Tous ces efforts combinés permettent d'atteindre une réserve de marche de 96 heures pour une fréquence de 4hz alors que la montre propose une taille très raisonnable (38mm de diamètre). Une telle réserve de marche est intéressante car le propriétaire de la montre peut la laisser lors d'un week-end prolongé et la récupérer sans avoir besoin de la régler de nouveau ce qui est appréciable. Pour le reste du temps, c'est évidemment moins utile puisque le remontage quotidien demeure presque un rituel avec une montre aussi élégante et plaisante à manipuler.
Le mouvement 515DR est du point de vue visuel assez réussi avec des formes de ponts tarabiscotées mais non dénuées d'intérêt. Cependant, astucieusement, Breguet a escamoté quelques difficultés et j'aurais aimé trouver un ou deux angles franchement rentrants alors que la forme des ponts en était presque une invitation. Dommage de ne pas être allé jusqu'au bout des intentions. La décoration du mouvement, discrète et raffinée, colle parfaitement à l'esprit de la montre. Il n'y a donc aucun reproche à faire à ce niveau.
La réserve de marche, ou plutôt son indicateur, joue ensuite un rôle esthétique important. Il zèbre le cadran en dessinant un arc de cercle, telle une virgule, dans le quart supérieur droit. Alors que certaines marques seraient tombées dans le classicisme ennuyeux, la Breguet 5277 devient d'un coup plus excitante! Le 96 au bout de l'indicateur ne choque même pas. C'est un nombre intéressant composé de deux chiffres symétriques et qui se lit à l'endroit et à l'envers. C'est là toute la magie de Breguet: chaque élément pris indépendamment fleure bon le côté le plus traditionnel de l'horlogerie: les aiguilles bleuies à pomme évidée, le cadran en or guilloché avec le motif clous de Paris sur sa partie centrale, les chiffres romains... Et pourtant, elle ne fait nullement vieillotte et elle est même emprunte d'une certaine modernité grâce à l'asymétrie du cadran.

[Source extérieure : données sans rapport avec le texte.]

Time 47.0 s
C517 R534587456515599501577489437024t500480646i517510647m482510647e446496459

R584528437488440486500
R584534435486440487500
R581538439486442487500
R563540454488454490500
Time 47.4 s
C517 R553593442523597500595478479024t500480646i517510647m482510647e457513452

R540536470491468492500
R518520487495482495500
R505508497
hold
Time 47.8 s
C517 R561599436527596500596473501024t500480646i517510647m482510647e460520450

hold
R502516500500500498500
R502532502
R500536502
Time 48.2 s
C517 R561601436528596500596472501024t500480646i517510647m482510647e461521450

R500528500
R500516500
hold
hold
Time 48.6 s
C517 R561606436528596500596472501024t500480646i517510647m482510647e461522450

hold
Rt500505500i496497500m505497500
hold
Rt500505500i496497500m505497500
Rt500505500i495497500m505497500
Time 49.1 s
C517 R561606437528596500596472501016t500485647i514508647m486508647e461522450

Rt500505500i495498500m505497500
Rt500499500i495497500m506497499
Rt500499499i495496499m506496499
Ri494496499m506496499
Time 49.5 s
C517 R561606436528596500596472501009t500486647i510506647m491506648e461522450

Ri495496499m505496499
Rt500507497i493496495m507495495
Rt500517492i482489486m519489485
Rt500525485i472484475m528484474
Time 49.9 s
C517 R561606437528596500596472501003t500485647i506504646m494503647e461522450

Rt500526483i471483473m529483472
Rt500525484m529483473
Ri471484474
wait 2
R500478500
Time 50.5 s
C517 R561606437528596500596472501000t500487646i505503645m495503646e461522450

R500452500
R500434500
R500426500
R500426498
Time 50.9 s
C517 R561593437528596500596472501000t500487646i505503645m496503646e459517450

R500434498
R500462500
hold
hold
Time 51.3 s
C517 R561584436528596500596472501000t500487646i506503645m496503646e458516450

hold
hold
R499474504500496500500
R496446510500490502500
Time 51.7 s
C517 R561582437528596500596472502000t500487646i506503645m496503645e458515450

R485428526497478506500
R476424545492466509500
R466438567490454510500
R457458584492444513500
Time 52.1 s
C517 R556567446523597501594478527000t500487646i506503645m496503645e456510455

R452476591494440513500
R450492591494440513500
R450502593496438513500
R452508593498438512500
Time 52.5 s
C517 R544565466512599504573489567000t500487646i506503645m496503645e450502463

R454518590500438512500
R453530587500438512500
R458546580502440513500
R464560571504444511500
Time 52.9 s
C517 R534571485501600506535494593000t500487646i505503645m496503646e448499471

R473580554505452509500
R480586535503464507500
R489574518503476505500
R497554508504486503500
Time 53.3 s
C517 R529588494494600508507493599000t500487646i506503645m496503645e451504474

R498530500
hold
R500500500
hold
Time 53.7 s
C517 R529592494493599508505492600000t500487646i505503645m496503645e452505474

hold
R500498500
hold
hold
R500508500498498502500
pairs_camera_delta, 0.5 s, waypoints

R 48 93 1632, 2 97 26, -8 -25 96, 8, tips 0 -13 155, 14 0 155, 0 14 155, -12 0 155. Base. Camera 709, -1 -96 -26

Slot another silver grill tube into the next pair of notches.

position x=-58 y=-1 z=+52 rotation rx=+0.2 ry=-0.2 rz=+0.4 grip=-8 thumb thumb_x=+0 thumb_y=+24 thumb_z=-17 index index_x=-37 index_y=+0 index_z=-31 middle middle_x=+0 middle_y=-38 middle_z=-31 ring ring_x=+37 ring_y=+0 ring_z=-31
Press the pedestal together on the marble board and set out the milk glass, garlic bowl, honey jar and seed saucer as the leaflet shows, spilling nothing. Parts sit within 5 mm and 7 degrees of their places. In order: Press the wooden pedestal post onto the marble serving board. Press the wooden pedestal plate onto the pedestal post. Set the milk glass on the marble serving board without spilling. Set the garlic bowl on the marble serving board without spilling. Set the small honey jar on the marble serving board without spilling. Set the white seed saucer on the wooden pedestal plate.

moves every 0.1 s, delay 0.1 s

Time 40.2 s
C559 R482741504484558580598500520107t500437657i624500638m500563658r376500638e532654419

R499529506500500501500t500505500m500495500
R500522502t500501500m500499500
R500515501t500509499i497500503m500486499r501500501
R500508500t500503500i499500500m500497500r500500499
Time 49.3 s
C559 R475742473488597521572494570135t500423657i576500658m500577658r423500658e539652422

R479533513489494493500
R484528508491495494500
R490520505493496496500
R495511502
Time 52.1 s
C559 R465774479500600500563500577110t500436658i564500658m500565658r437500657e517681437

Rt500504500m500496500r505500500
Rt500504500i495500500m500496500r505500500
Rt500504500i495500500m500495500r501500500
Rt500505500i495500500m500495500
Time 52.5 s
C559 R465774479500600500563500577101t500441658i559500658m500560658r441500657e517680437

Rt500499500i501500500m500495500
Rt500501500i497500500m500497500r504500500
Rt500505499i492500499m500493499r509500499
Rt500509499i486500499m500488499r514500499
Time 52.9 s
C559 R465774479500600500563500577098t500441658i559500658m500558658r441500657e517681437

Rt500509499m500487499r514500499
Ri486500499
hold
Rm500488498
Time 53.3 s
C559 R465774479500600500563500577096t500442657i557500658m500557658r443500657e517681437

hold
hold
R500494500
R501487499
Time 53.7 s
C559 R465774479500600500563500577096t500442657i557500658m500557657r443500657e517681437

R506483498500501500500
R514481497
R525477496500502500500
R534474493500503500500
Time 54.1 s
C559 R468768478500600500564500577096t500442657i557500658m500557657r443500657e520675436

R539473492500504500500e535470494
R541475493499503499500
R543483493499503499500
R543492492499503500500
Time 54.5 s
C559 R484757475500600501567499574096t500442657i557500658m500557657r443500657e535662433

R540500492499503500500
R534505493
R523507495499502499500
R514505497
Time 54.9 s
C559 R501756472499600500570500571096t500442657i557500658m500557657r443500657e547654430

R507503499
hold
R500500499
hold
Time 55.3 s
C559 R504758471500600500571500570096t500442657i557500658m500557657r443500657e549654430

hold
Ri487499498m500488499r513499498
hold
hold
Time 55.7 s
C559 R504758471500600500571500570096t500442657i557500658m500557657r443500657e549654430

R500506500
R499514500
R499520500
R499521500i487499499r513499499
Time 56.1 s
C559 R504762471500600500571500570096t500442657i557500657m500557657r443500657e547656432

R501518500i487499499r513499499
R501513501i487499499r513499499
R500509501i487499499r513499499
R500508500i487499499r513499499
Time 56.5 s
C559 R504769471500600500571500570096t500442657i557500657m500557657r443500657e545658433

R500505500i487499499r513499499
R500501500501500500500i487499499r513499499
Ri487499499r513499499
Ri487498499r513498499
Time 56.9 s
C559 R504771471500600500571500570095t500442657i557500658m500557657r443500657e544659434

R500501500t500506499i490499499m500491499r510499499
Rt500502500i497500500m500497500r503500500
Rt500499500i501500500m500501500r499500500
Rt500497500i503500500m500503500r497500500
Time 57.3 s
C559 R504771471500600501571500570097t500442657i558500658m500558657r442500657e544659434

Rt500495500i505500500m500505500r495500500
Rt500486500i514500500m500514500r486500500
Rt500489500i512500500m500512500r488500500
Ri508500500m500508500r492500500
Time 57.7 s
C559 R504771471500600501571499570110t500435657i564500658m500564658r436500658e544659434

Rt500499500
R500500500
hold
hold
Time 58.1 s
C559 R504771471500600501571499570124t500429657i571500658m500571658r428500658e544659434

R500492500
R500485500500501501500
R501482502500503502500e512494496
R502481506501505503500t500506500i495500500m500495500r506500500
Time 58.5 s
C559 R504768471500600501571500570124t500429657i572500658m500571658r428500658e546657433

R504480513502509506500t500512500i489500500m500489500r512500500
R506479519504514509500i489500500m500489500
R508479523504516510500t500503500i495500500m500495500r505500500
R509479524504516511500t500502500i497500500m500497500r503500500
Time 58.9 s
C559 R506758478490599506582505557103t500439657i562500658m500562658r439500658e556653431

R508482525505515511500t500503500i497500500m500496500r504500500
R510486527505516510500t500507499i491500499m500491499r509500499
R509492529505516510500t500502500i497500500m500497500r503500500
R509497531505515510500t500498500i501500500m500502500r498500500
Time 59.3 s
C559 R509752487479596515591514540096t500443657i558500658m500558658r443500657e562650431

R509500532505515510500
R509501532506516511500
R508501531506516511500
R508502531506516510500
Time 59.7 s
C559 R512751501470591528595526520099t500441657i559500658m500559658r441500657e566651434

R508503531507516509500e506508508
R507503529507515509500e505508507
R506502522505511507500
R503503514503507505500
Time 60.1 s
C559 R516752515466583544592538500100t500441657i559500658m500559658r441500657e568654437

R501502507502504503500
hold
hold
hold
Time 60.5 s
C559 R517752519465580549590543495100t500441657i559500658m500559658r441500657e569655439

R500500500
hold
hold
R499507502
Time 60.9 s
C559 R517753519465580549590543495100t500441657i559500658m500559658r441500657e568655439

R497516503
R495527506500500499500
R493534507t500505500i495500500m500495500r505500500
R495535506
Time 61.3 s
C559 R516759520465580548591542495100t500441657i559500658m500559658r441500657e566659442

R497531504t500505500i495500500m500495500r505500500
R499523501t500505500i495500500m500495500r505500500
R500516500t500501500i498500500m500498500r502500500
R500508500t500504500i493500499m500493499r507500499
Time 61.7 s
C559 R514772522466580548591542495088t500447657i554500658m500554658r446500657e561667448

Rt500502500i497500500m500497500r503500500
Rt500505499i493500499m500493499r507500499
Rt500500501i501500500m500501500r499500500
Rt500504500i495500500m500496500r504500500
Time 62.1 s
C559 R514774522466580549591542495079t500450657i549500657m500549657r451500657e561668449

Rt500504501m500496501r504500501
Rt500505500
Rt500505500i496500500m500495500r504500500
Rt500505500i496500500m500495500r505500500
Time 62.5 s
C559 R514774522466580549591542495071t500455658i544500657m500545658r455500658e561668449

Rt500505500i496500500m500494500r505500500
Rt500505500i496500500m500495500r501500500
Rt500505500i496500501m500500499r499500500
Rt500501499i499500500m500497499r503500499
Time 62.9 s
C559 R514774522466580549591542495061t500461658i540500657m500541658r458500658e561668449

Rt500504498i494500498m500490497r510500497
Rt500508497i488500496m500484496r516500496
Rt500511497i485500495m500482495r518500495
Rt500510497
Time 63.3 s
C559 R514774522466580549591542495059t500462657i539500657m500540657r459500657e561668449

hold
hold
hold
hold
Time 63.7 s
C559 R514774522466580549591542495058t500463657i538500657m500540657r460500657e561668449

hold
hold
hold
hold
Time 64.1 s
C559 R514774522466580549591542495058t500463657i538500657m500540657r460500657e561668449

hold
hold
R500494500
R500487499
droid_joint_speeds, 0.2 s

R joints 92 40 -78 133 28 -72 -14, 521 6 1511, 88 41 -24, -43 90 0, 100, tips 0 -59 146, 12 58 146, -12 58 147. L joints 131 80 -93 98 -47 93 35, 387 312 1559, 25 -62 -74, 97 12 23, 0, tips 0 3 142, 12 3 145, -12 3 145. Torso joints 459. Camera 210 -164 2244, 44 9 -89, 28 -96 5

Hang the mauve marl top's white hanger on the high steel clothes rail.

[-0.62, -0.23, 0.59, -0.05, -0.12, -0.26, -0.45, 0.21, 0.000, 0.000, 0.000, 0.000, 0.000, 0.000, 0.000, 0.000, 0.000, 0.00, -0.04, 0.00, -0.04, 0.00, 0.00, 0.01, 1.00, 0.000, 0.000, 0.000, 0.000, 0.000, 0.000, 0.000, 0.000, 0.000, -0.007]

Le diamètre de 38mm peut sembler petit selon les standards d'aujourd'hui. Il est cependant parfait dans ce contexte. Tout d'abord, la lunette est extrêmement fine si bien que l'ouverture du cadran est similaire à celle de montres plus grandes. Ensuite, la 5277 étant relativement fine (8mm), un plus grand diamètre l'aurait déséquilibrée. Puis demeure l'incontournable contrainte de la taille propre du mouvement. Avec ce diamètre, la présentation du cadran devient presque idéale et je sens bien que la position de l'axe de la trotteuse ne laisse par forcément beaucoup de marge pour un agrandissement sans risque de casser l'harmonie visuelle.
La 5277, que ce soit en or rose ou en or gris, m'a beaucoup plu une fois mise au poignet. J'aime son cadran, l'absence de date, la virgule de la réserve de marche et le charme habituel du boîtier avec ses cannelures latérales. Comme évoqué précédemment, la taille perçue est supérieure au diamètre réel et j'ai très rapidement succombé à ses attraits convaincants. J'aurais certes apprécié un peu plus de risques au niveau de la découpe des ponts du mouvement mais au final, Breguet a réussi dans son entreprise: la 5277 est une montre simple, élégante sans être ennuyeuse et qui a en plus le bon goût de proposer une taille en cohérence avec sa destination.
Merci à l'équipe Breguet pour son accueil pendant la Foire de Bâle 2013.